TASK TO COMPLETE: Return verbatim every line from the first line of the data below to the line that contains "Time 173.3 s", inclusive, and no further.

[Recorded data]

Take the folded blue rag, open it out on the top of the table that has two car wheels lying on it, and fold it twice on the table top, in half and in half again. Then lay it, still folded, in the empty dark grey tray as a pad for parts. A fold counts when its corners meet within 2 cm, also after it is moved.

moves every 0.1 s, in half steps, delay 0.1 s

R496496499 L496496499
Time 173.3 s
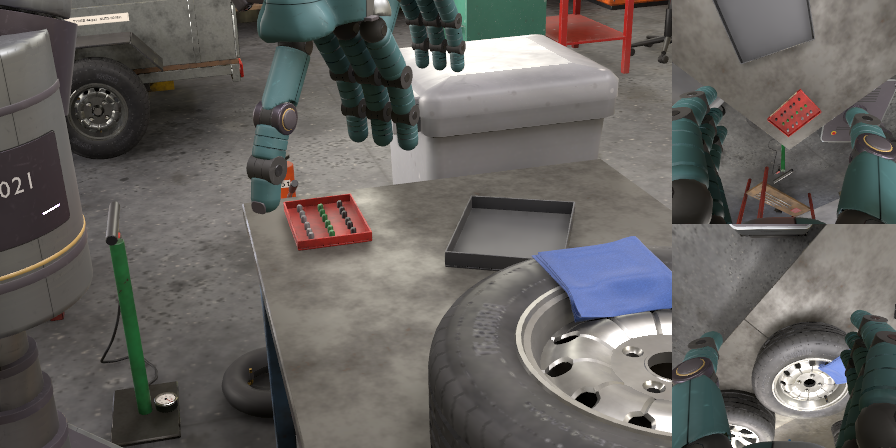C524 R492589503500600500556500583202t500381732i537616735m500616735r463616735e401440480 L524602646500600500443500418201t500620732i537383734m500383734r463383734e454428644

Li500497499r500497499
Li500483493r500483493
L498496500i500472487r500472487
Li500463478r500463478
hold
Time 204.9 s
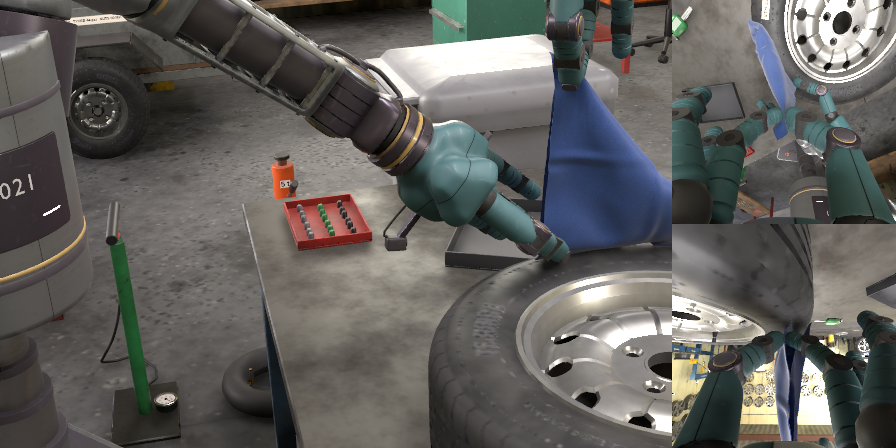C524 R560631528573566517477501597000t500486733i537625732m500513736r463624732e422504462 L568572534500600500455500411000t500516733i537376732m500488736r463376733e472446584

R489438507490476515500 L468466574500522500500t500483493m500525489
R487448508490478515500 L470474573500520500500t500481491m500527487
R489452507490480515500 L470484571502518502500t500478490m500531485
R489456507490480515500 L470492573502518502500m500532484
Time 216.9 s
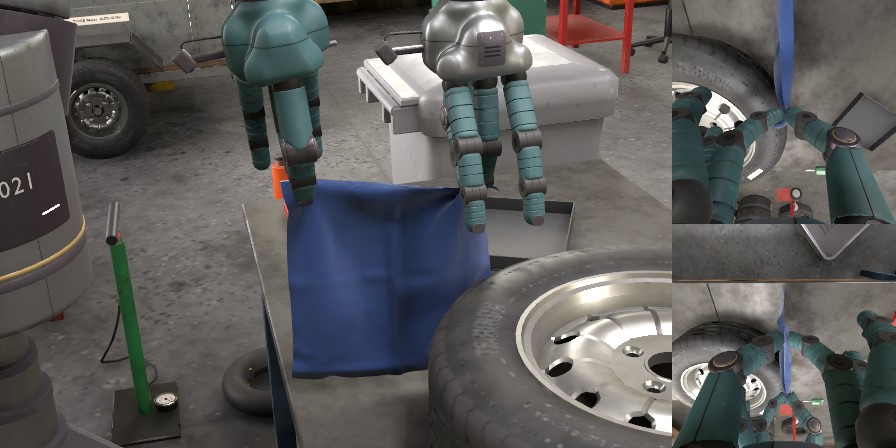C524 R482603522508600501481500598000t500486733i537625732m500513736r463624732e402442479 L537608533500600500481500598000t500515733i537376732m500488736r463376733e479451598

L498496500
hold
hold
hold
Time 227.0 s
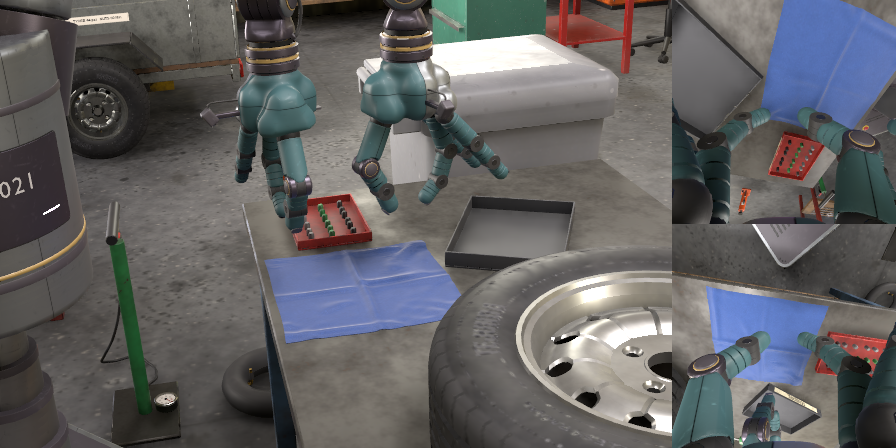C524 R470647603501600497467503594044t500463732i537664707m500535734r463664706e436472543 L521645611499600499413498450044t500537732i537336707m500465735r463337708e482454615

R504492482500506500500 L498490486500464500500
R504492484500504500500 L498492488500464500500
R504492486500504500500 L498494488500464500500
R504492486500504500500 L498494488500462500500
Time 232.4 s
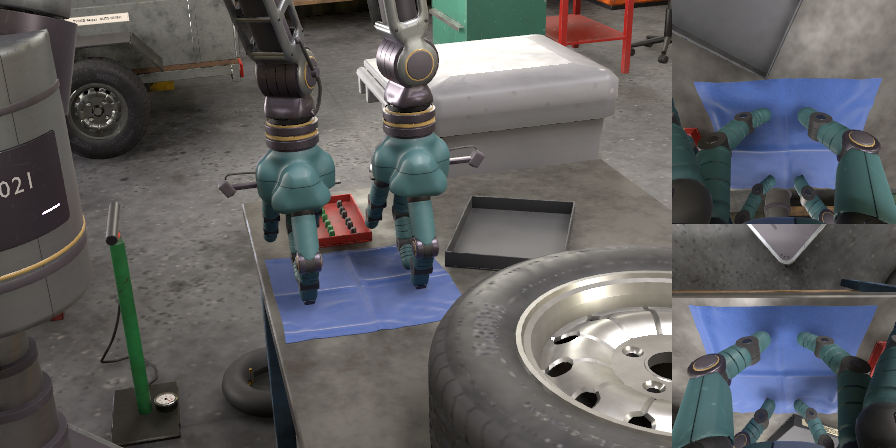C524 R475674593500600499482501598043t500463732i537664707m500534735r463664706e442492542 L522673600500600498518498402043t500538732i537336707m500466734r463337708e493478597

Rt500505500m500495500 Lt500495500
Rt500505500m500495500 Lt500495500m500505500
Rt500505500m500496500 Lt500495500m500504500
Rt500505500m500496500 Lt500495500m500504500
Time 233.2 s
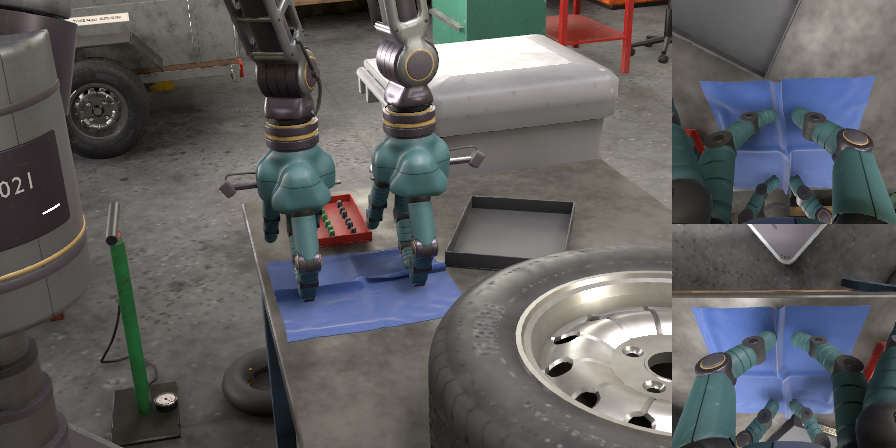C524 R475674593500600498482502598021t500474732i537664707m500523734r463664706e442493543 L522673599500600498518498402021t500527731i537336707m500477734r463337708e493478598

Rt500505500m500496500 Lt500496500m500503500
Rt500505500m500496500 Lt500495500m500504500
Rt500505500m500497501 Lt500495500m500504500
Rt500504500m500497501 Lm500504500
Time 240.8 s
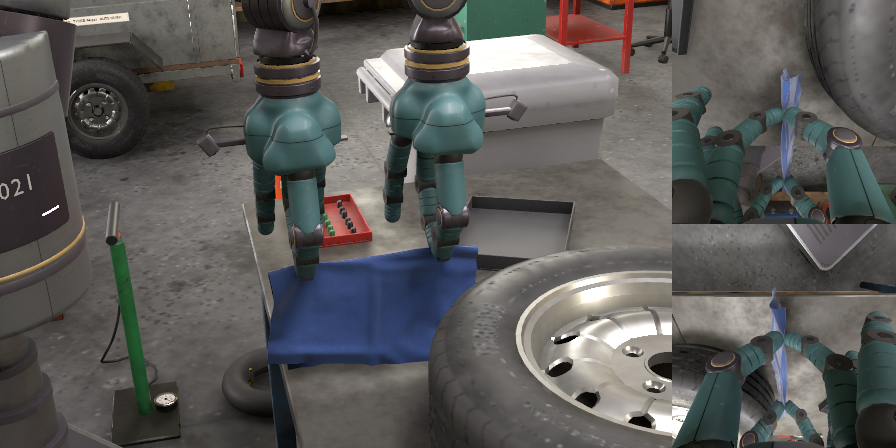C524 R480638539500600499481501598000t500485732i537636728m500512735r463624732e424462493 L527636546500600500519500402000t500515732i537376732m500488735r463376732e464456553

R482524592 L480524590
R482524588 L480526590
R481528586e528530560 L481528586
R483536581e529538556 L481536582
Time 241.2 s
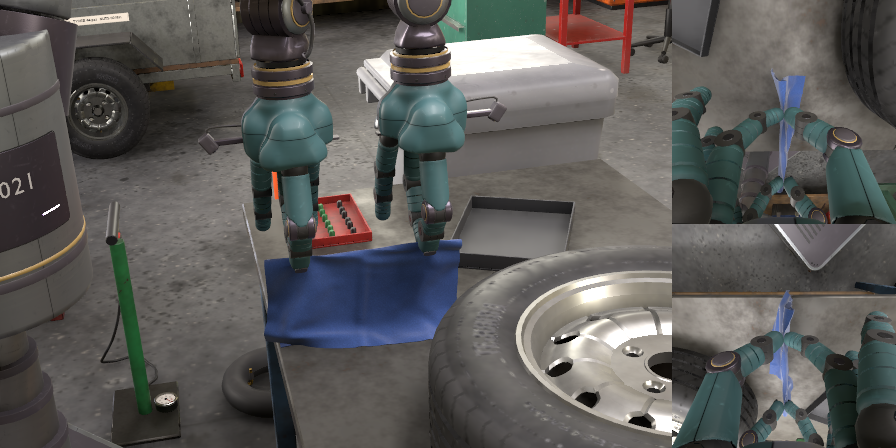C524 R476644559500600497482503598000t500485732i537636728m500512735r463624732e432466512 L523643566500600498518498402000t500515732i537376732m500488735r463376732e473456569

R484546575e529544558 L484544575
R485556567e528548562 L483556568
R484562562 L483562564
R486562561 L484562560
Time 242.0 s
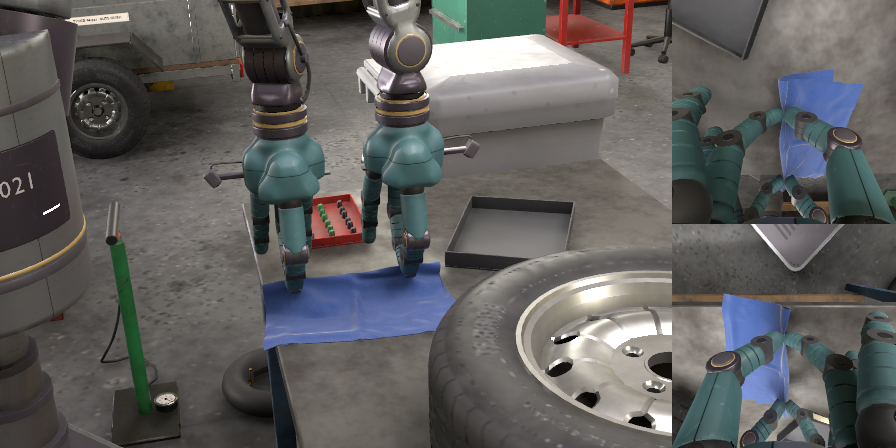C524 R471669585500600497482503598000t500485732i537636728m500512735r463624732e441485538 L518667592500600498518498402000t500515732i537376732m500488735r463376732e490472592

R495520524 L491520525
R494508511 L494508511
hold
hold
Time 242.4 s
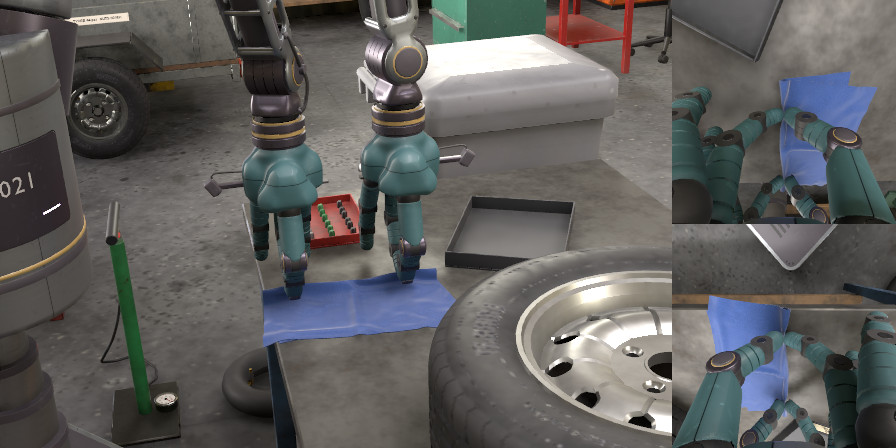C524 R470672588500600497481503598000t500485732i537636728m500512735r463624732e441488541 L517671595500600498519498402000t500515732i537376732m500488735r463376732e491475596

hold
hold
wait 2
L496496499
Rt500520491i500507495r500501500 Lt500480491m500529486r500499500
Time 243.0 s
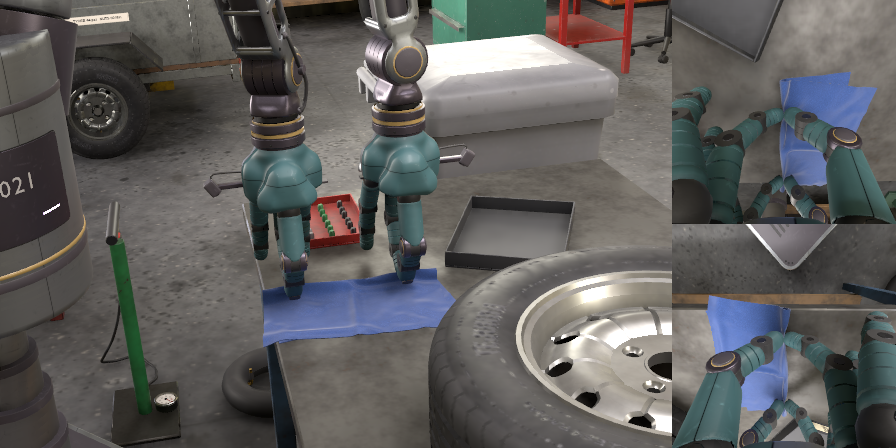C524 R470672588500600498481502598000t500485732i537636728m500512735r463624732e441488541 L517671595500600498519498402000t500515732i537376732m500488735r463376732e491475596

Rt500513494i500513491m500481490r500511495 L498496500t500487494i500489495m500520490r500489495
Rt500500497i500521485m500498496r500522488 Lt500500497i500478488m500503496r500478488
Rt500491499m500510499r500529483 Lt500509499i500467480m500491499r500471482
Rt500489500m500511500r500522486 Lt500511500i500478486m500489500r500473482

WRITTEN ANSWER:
Take the folded blue rag, open it out on the top of the table that has two car wheels lying on it, and fold it twice on the table top, in half and in half again. Then lay it, still folded, in the empty dark grey tray as a pad for parts. A fold counts when its corners meet within 2 cm, also after it is moved.

moves every 0.1 s, in half steps, delay 0.1 s

R496496499 L496496499
Time 173.3 s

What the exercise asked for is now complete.